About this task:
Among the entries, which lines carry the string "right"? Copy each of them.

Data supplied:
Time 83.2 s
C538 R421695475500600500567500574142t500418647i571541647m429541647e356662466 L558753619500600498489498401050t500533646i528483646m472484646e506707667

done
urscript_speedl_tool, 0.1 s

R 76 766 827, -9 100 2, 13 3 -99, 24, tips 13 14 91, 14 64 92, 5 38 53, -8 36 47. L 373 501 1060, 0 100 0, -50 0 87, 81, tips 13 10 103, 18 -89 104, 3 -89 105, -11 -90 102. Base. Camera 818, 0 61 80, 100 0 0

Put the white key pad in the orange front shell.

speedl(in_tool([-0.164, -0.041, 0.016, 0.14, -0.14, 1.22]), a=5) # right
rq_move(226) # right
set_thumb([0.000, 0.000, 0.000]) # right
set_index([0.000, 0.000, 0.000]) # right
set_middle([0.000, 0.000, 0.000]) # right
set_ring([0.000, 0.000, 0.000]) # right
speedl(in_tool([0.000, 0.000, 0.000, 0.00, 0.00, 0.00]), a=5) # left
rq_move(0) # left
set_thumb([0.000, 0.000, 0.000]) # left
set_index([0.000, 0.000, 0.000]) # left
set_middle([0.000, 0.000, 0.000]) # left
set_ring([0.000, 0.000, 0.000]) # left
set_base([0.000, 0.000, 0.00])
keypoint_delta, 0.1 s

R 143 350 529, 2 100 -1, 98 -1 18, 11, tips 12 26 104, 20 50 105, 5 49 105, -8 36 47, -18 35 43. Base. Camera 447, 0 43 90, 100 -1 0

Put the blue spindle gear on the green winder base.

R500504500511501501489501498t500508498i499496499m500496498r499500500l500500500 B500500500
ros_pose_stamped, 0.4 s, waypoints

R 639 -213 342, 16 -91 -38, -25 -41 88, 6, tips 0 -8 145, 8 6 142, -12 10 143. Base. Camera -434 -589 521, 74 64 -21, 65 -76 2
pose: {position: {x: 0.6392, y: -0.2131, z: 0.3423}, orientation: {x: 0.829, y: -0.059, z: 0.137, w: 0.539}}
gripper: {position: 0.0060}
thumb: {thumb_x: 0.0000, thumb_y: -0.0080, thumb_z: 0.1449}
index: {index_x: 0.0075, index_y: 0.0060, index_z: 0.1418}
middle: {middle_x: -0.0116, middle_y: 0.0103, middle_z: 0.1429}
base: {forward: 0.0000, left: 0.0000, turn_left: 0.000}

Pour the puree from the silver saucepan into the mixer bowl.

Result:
speedl(in_tool([-0.164, -0.041, 0.016, 0.14, -0.14, 1.22]), a=5) # right
rq_move(226) # right
set_thumb([0.000, 0.000, 0.000]) # right
set_index([0.000, 0.000, 0.000]) # right
set_middle([0.000, 0.000, 0.000]) # right
set_ring([0.000, 0.000, 0.000]) # right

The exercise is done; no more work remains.